陈归硕有点慌了,赶紧大声喊道:“唐长老,你是要杀人灭口吗?”这种情况下,他得求自保。
此话一出,唐素素怒火冲天,“逆徒!”
闪身而出,欲要再下杀手,苏破人影一闪,挡住了她,沉声道:“让他把话说完也不迟!”
罗元功缓缓走到了苏破身边,与之并肩而立,摆明了联袂阻拦唐素素,“师妹,稍安勿躁,不要妄为!”这话已经算是在警告了。
面对这二人联手,唐素素自知无法再得逞,霍然转身,看向了唐仪,怒道:“掌门,此獠必是有人派来挑拨离间的,还请掌门明断!”
罗元功道:“掌门,这大殿内,上清宗弟子不至于连话都不能说,是不是挑拨离间,听听无妨,更不至于连事情都还没搞清就对弟子下杀手,没有这样的道理!”
唐素素气呼呼盯着唐仪,然而她明显没理,让唐仪面对传功和护法两位长老怎么偏袒?
话不多的苏破亦淡淡一声施压,“师妹,有点过了。”
“哼!”唐素素甩袖冷哼一声,扭转了身背对。
罗元功回头对陈归硕沉声道:“说,究竟怎么回事?”
暂时保住小命,陈归硕揪着的心略缓,慌忙道:“宋师兄并未去京城,说去京城只是幌子,实际上是暗秉了唐长老的授意,在途中的南山寺设伏,欲除掉牛有道……”
“笑话!”唐素素不屑一声。
第五十七章 忠义之人
话被打断了一下,却未能让陈归硕闭嘴,陈归硕继续道:“据宋师兄说,牛有道下山前,唐长老曾命人交了一封信给牛有道,让牛有道把信送给南山寺主持。我等一路马不停蹄赶到南山寺等候,果然等到了牛有道,然而牛有道似乎早有警觉,并未直接露面,而是派了替身前来试探,我们拿下替身后逼出了庸平郡王商朝宗一行人马,然宋师兄以一面官方的令牌压下了商朝宗,逼出了牛有道,谁知与牛有道一交手,我们才发现牛有道的实力深不可测,远超乎我们的想象……”

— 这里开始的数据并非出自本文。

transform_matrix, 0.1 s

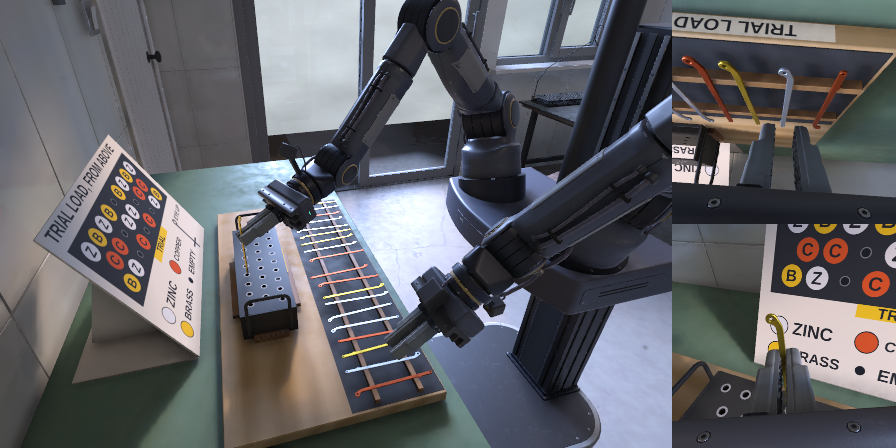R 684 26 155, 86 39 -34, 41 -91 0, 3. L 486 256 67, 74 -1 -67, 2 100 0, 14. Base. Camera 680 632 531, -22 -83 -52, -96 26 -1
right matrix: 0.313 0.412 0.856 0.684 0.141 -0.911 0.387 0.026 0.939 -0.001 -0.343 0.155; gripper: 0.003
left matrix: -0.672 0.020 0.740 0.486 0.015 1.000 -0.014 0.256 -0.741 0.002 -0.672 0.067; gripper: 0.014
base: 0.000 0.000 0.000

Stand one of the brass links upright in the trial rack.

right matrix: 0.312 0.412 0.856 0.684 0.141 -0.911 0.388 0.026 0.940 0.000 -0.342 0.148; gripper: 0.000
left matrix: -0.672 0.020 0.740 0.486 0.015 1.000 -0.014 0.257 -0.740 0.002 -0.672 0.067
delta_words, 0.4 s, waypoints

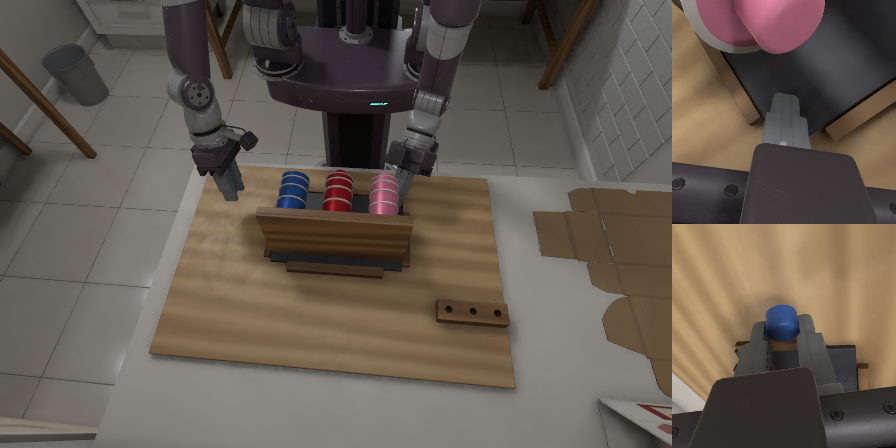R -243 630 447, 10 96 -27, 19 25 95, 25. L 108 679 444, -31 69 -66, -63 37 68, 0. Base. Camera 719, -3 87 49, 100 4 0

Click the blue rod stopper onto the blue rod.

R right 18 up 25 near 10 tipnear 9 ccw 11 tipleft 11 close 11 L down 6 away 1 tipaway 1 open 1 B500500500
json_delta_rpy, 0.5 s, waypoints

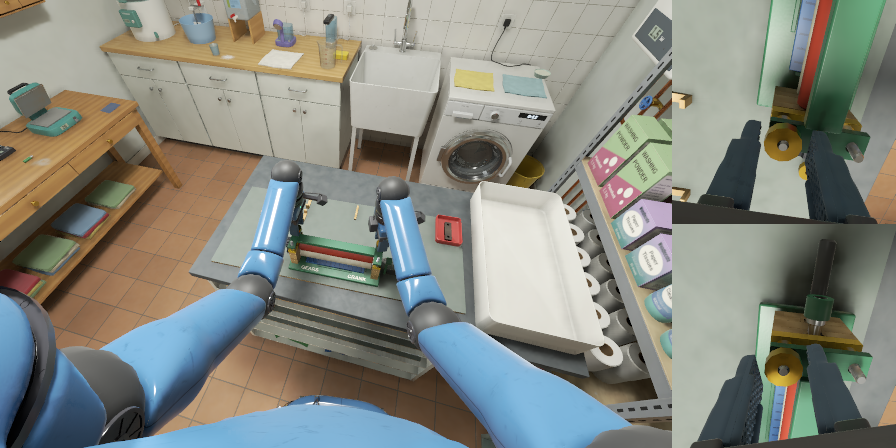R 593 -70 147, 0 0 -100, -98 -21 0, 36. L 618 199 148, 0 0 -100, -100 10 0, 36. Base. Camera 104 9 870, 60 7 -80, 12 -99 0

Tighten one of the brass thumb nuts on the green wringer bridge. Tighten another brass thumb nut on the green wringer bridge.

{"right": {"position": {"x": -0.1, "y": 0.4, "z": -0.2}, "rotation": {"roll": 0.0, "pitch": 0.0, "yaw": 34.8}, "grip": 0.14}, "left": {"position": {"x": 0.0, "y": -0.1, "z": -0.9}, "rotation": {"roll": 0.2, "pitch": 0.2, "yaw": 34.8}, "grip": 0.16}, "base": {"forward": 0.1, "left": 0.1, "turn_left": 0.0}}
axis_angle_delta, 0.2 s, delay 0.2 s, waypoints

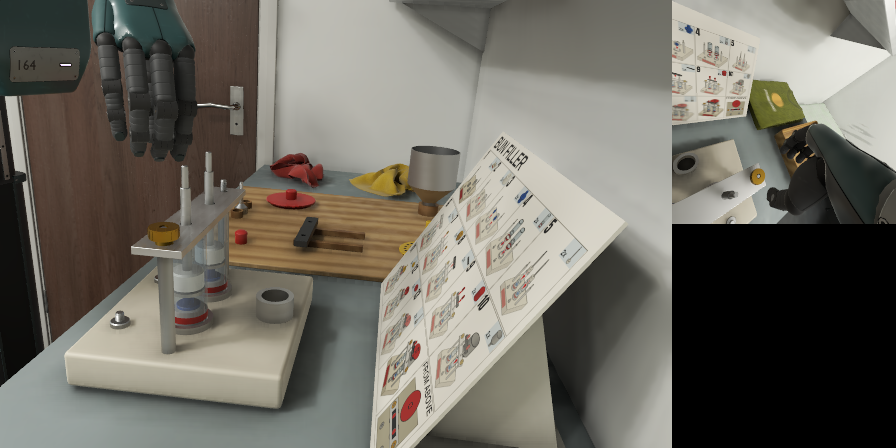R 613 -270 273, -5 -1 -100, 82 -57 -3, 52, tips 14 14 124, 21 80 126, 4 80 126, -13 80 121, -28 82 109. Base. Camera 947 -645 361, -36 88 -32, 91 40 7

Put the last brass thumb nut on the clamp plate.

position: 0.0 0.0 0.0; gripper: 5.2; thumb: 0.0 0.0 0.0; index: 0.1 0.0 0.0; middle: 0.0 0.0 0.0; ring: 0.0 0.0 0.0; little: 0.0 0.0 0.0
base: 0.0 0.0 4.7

“深不可测?”罗元功讶异一声打断,皱眉道:“你是说牛有道的实力深不可测?”
不但是他,所有人都有些惊疑不定,就连唐素素也忍不住回头看来,惊疑之色明显。
陈归硕连连点头,“弟子句句实话,没错,牛有道的实力的确是深不可测!我们三人接连上手,许师兄一个照面就被牛有道一掌打的吐血,受了重伤;我的下场也没好哪去,我以剑相搏,牛有道竟连剑也不拔,只一脚就将弟子给打伤;宋师兄舞剑凌空一击,牛有道拔剑仅一招,便废了宋师兄两条腿和一只胳膊!我三人对上他,没人能是他一合之敌。”
几人吃惊不小,罗元功难以置信,“这怎么可能?”
陈归硕见连他也不信,担心自己安危,急忙辩解道:“罗长老,弟子绝无半句虚言,一开始我们还想着防备他身上的传法护身符,谁知动手后,弟子三人基本上算是联手进攻,却连试出他实力深浅的资格都没有啊!”

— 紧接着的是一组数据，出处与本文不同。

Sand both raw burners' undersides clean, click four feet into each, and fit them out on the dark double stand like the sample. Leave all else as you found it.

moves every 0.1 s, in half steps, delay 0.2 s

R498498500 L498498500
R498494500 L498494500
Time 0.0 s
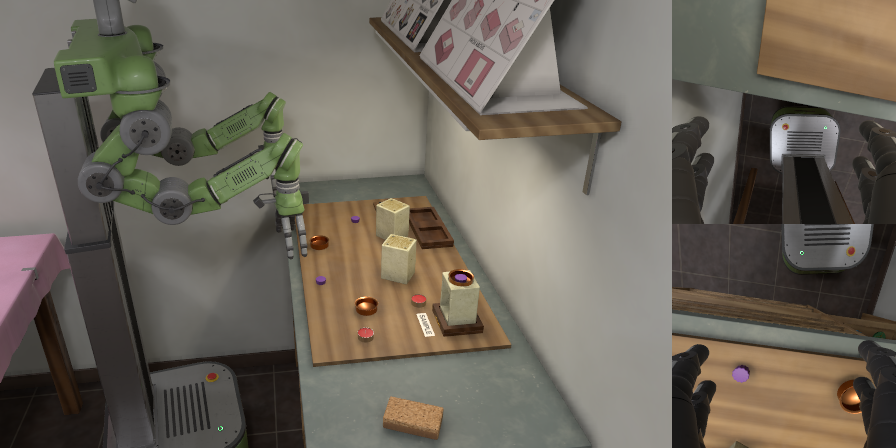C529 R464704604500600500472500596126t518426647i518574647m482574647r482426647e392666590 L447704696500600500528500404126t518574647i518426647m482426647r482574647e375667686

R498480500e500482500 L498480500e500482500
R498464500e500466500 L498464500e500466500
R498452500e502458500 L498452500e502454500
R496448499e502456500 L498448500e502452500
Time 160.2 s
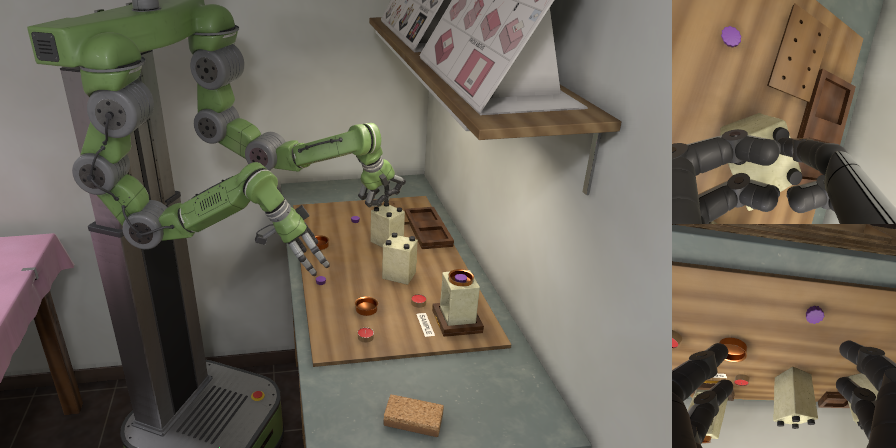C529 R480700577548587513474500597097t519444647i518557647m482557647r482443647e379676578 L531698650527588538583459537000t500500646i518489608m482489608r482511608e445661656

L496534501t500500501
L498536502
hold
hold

唐素素嘿嘿道:“两位师兄,是不是胡说八道一听便知,就算牛有道这些年一直躲在桃花源偷偷修炼,也不可能有这般修为进度,不是跑来挑拨离间是什么?”
陈归硕双手拍着胸脯道:“弟子若有胡说八道,定遭天打雷劈,对了,弟子观牛有道的身手,似乎不像是咱们上清宗的功法,尤其是那剑法,十分精妙,肯定不是咱们上清宗的剑法!”
唐素素冷笑:“这是在自己补自己话里的漏洞吗?”
罗元功抬手阻止了她继续构陷,继续问陈归硕:“后来呢?”
陈归硕:“他连败我和许师兄后,又废了宋师兄,之后让人把我们抓去隔开审讯,弟子什么都不肯说,后被放出时,发现宋师兄已经毙命,之后又当我面杀了许师兄。”
罗元功:“你不是说牛有道让你带话回来吗?”
陈归硕连连点头:“他招了我过去,当面告知,让弟子带话回上清宗。他说上清宗把事情做的太绝,不想多说什么,念及东郭师叔,不怨也不计较,不过从此以后,与上清宗恩断义绝,再无任何瓜葛!他还说他对掌门之位没兴趣,不会再回上清宗,希望上清宗也不要再找他麻烦,不要再逼他,否则他就把上清宗对他做的事情全部抖出来,让天下人来评理……他这么一说,我怀疑宋师兄说了什么不该说的话,让他知道了些什么。”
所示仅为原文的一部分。